PyTorch Lightning v2.0 has made two major changes to pl.LightningModule methods.
First, training_epoch_end(outputs) methods have been removed in favor of on_training_epoch_end().
Notice how the _on function is not quite the same: the outputs argument has been removed, requiring users to explicitly store outputs as a self. property. The release notes have a good example:
Before:
class LitModel(L.LightningModule):
def training_step(self, batch, batch_idx):
...
return {"loss": loss, "banana": banana}
# `outputs` is a list of all bananas returned in the epoch
def training_epoch_end(self, outputs):
avg_banana = torch.cat(out["banana"] for out in outputs).mean() Now:
class LitModel(L.LightningModule):
def __init__(self):
super().__init__()
# 1. Create a list to hold the outputs of `*_step`
self.bananas = []
def training_step(self, batch, batch_idx):
...
# 2. Add the outputs to the list
# You should be aware of the implications on memory usage
self.bananas.append(banana)
return loss
# 3. Rename the hook to `on_*_epoch_end`
def on_training_epoch_end(self):
# 4. Do something with all outputs
avg_banana = torch.cat(self.bananas).mean()
# Don't forget to clear the memory for the next epoch!
self.bananas.clear()The idea is to make it obvious that using epoch_end actions requires all the batch-level outputs to be stored until the end of the epoch rolls around.
If you were using training_epoch_end(outputs) to update your TorchMetric metrics, as the TorchMetrics docs suggest (my issue), this will now raise an error.

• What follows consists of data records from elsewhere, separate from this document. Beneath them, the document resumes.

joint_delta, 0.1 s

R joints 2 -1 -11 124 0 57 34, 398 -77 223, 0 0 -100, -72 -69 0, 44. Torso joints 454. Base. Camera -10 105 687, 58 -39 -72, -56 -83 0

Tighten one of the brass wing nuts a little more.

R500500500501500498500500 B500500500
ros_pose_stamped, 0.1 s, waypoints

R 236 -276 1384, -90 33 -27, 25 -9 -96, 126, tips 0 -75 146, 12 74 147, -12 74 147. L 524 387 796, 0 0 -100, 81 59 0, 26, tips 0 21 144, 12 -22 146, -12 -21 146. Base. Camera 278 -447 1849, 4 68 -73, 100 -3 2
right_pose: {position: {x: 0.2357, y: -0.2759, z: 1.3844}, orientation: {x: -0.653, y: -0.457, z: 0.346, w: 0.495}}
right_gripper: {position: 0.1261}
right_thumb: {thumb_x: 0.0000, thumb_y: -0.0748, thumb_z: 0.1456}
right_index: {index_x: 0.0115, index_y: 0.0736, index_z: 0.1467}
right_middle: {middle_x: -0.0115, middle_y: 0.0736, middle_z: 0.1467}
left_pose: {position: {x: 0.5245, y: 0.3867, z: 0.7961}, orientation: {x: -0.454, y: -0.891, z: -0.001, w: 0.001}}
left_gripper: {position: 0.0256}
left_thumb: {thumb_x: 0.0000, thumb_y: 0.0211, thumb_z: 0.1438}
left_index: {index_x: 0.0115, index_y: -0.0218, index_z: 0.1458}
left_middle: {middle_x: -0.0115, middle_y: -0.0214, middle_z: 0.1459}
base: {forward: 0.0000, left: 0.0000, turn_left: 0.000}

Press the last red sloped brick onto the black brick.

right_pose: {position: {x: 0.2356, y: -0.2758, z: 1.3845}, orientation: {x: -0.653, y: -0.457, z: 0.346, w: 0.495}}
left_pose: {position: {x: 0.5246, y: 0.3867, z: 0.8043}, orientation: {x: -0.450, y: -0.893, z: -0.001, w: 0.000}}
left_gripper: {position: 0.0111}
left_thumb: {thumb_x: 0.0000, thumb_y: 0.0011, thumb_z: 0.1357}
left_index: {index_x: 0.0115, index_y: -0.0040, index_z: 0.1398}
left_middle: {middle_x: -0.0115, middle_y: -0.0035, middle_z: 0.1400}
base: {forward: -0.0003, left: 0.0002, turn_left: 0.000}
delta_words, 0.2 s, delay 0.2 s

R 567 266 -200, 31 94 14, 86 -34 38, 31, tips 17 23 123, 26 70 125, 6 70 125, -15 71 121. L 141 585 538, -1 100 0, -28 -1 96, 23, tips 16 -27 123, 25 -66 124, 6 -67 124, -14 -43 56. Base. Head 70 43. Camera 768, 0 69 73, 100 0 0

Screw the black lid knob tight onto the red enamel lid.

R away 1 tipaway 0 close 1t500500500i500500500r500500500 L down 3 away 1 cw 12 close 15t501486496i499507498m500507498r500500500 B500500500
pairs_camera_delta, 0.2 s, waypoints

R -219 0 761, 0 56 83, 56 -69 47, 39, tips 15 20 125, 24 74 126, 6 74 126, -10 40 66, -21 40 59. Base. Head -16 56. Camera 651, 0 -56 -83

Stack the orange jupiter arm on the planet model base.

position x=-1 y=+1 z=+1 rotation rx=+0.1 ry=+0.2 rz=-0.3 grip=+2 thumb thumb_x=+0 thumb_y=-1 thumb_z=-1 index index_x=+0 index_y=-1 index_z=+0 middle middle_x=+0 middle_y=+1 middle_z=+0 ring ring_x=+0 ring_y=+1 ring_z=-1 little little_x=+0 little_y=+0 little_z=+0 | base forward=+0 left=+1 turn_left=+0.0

You might think you could replace the TorchMetrics updates in the similar training_step_end(outputs) methods. Unfortunately, and much less obviously from the release notes, these have also been removed - and will now silently do nothing.
Instead, you can use on_train_batch_end(outputs). For example, in Zoobot:
def on_train_batch_end(self, outputs, *args):
self.train_loss_metric(outputs['loss'])
self.log(
"finetuning/train_loss",
self.train_loss_metric,
prog_bar=self.prog_bar,
on_step=False,
on_epoch=True
)This appears to work well for multi-GPU training. It also avoids storing batch outputs in memory. Overall I’m grateful to the Lightning team for the new release - I hadn’t noticed the previous memory-consuming behaviour before.
The Zoobot changes are now on dev and will be live on main and PyPI in the next few days.